- Born: August 26, 1937 Great Bend, Kansas
- Died: October 4, 2016 (aged 79) Greenwich, Connecticut
- Education: Washington and Lee University (BA)
- Occupations: Businessman, chief executive
- Honours: American Advertising Federation Hall of Fame

= Reginald K. Brack =

American businessman and chief executive (1937-2016)

Reginald K. Brack Jr. (August 26, 1937 – October 4, 2016) was an American businessman and executive. He is known for his decades spent at Time Inc., which he became the chairman and CEO of in 1990. As of 2001, Brack is listed in the American Advertising Federation Hall of Fame.

== Personal life ==
Brack was born in Great Bend, Kansas on August 26, 1937. He spent his childhood in Dallas. His parents were Edythe Mulveyhill and Reginald Brack, who was an executive at Braniff International Airways.

In 1962, the same year that he joined Time, Brack married Barbara Smith; they had met in St. Louis on a blind date five months prior. They had three children: Reginald Brack, Elizabeth Brack, and Peter Brack.

=== Death ===
On October 4, 2016, at the age of 79, Brack died, due to complications from progressive supranuclear palsy, in his home in Greenwich, Connecticut.

== Career ==
In 1959, Brack graduated from Washington and Lee University and began an ads sales job at The Saturday Evening Post in St. Louis. Three years later, he met Time magazine's publisher on a plane. At the time, Brack had previously applied to work for Time but was initially rejected, but the publisher urged him to "rethink that." A few months later, in 1962, he joined Time as an ads salesman.
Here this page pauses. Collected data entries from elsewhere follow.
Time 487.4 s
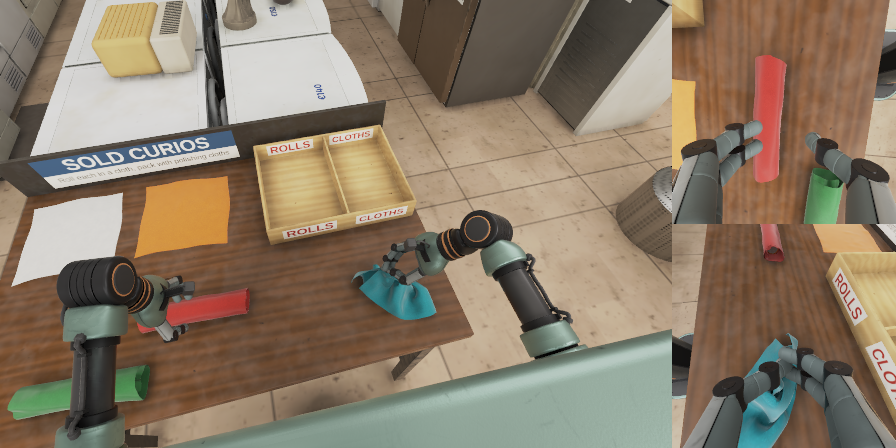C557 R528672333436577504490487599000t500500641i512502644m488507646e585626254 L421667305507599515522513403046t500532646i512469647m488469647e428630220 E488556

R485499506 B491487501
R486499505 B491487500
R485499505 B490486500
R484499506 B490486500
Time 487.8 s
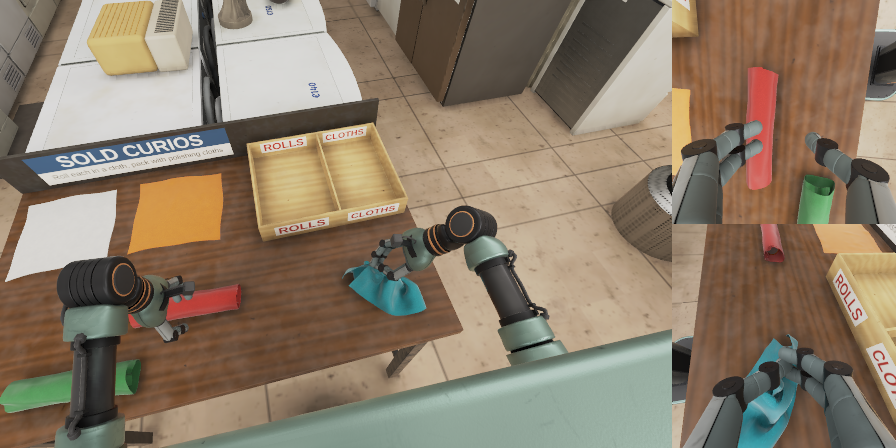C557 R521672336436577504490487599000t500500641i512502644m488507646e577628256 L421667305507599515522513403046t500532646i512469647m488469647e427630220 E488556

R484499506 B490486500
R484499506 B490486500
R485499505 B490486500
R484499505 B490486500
At Time, Brack was known for his efforts in augmenting book sales operations and elevating magazines into brands. Over time, he became the ads sales director for Time's international editions and later became the magazine's worldwide sales director. He was additionally known for rejecting "the chummy ethos of cocktail-filled restaurant lunches with colleagues and chose instead to dine with customers." He also supported Time's merger with Warner Communications in 1990.
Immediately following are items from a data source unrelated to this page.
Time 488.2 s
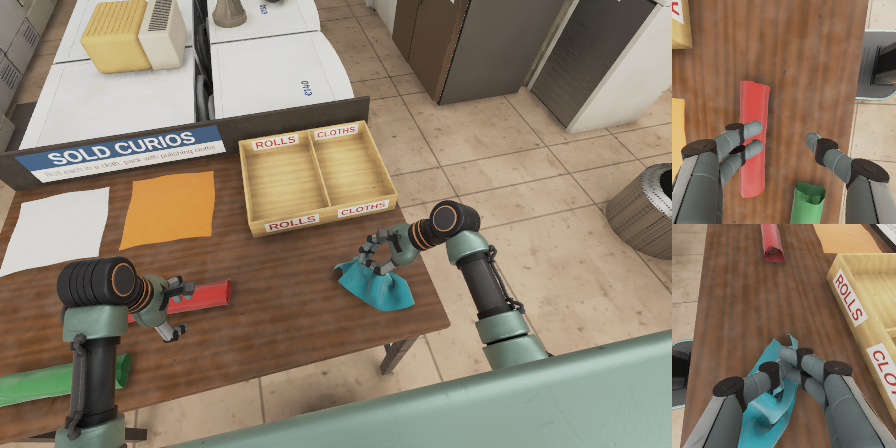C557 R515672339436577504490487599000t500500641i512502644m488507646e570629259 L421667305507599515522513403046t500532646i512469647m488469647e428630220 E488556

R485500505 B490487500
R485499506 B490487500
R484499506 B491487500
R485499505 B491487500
In 1986, Brack was named the chief executive of Time's magazines division, after which he became Time Inc.'s chief executive, as chairman and CEO, in 1990. He was the first person who had not attended an Ivy League school to lead the corporation. Brack's leadership resulted in the creation and acquisition of several titles such Discover, Martha Stewart Living, Vibe, InStyle, and Entertainment Weekly. He was also responsible for tackling "the company's old-boy culture" by appointing women to positions of leadership, i.e. Elizabeth Valk Long, who became Life's publisher in 1986. On March 11, 1996, Brack, along with Time's chief of correspondents Joelle Attinger and Miami bureau chief Cathy Booth, spoke with Fidel Castro in an "exclusive conversation" regarding Cuba's decision to shoot down two Cessna planes earlier in February.
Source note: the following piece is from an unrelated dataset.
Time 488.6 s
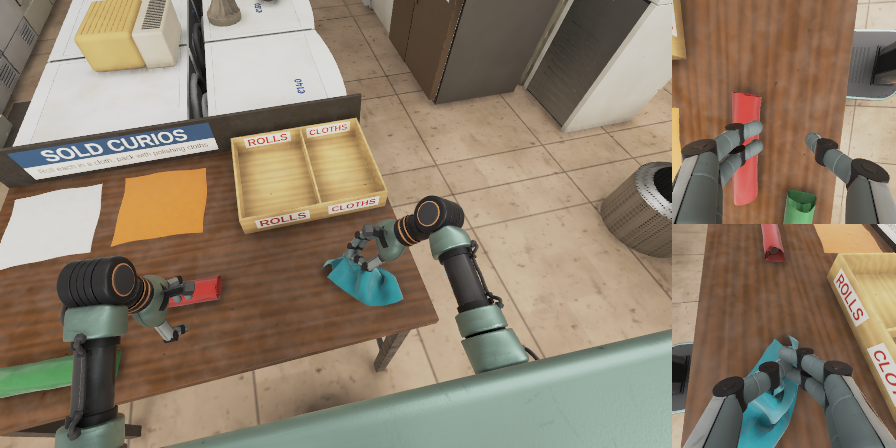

In 2001, Brack was inducted into the American Advertising Federation Hall of Fame.

Brack was an Honorary Life Trustee of Earthjustice, a role which he held for 19 years in order to develop the nonprofit organization's communications department. He was also a member of the investment club Tiger 21. He sat on numerous boards including that of the Fieldpoint Private Bank and Trust.